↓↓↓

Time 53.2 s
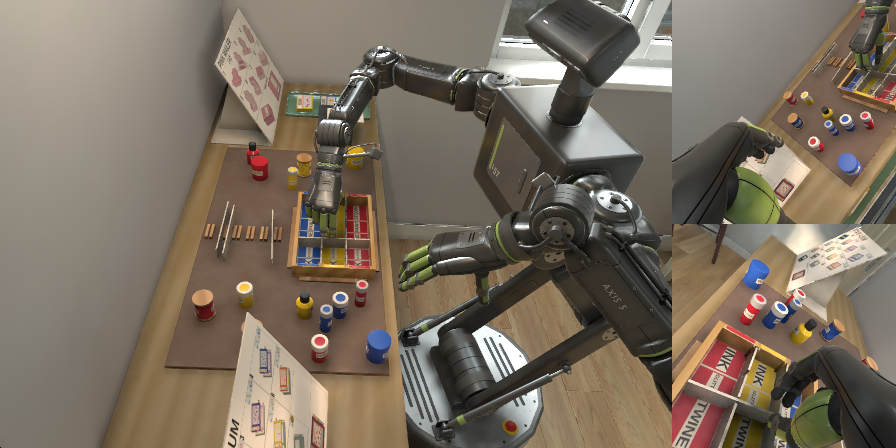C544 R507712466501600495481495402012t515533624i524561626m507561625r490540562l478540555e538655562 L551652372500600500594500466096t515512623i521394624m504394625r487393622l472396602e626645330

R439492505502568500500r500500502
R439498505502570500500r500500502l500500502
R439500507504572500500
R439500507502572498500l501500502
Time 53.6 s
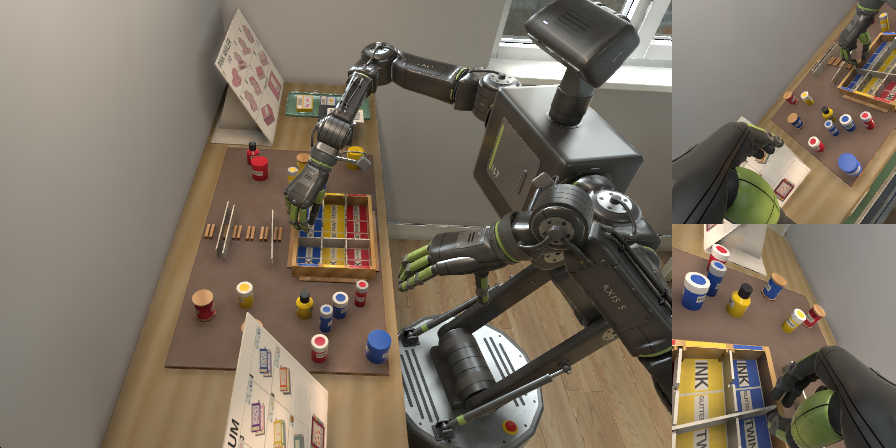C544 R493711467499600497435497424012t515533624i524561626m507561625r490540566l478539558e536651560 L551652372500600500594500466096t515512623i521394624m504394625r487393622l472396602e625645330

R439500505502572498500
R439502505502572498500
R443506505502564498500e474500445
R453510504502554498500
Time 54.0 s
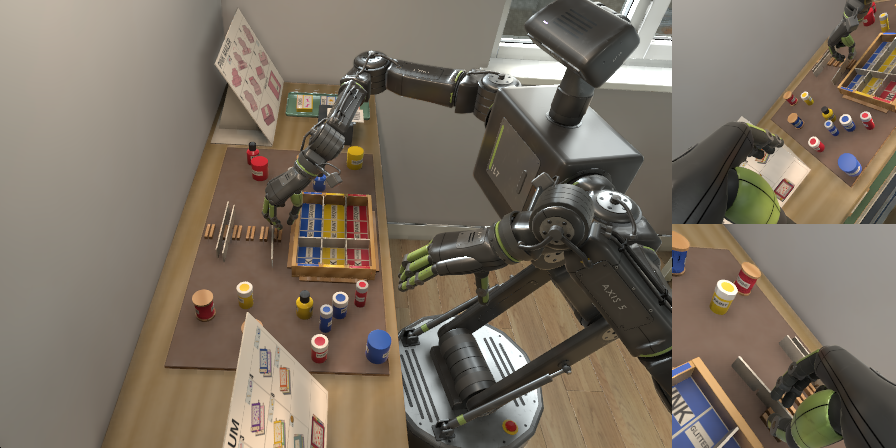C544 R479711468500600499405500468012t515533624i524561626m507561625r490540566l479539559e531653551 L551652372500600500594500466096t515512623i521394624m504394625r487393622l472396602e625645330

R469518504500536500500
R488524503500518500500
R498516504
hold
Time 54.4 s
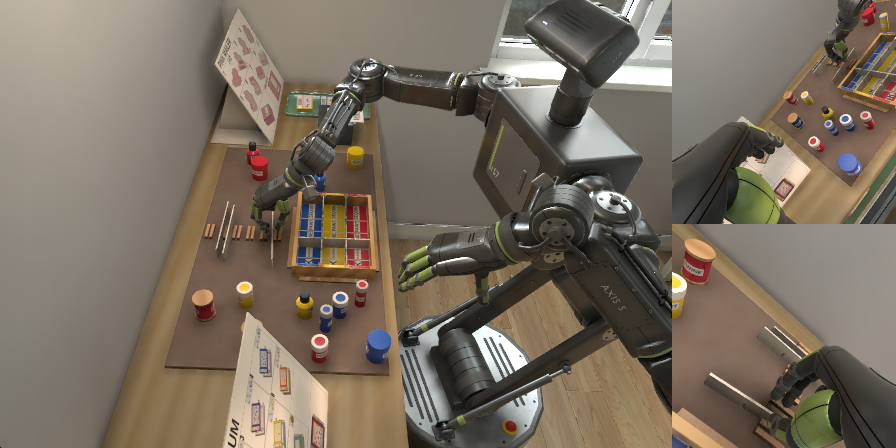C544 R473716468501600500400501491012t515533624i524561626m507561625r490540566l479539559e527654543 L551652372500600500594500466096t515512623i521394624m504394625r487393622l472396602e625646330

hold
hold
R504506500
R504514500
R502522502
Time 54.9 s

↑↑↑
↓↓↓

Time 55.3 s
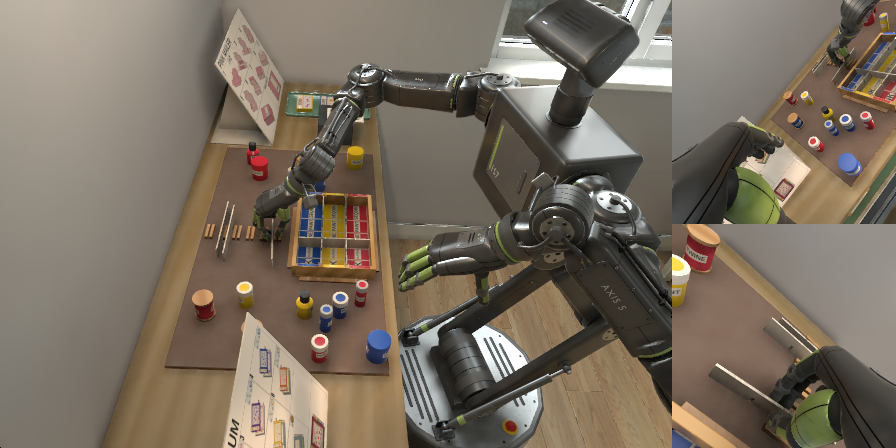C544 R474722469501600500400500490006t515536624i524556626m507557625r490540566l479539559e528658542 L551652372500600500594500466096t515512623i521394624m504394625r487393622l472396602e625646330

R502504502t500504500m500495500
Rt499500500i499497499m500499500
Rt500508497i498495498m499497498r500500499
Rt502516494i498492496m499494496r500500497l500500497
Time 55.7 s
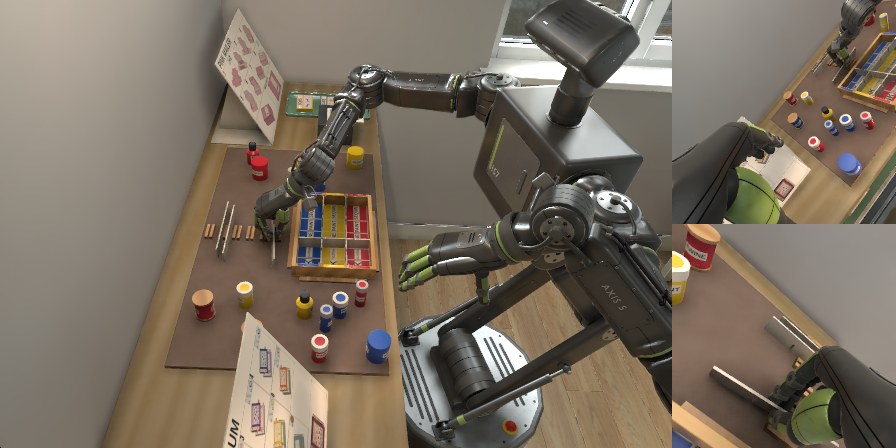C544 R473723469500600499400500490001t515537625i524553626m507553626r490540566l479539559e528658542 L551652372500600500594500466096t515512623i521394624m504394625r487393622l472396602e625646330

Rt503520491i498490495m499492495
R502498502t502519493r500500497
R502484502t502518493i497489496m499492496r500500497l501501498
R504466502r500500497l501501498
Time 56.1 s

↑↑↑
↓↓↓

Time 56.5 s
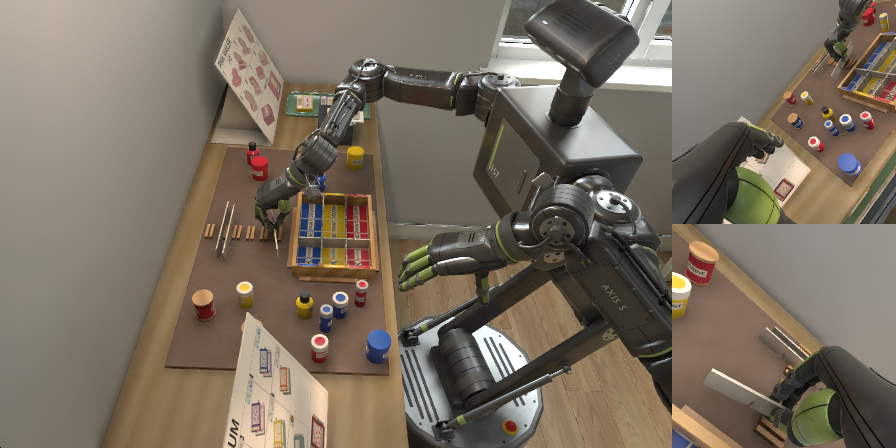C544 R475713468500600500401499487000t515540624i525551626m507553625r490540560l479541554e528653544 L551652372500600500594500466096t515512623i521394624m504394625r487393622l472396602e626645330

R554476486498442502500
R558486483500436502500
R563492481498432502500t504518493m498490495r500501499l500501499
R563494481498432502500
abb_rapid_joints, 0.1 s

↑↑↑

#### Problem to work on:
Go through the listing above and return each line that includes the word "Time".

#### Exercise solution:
Time 53.2 s
Time 53.6 s
Time 54.0 s
Time 54.4 s
Time 54.9 s
Time 55.3 s
Time 55.7 s
Time 56.1 s
Time 56.5 s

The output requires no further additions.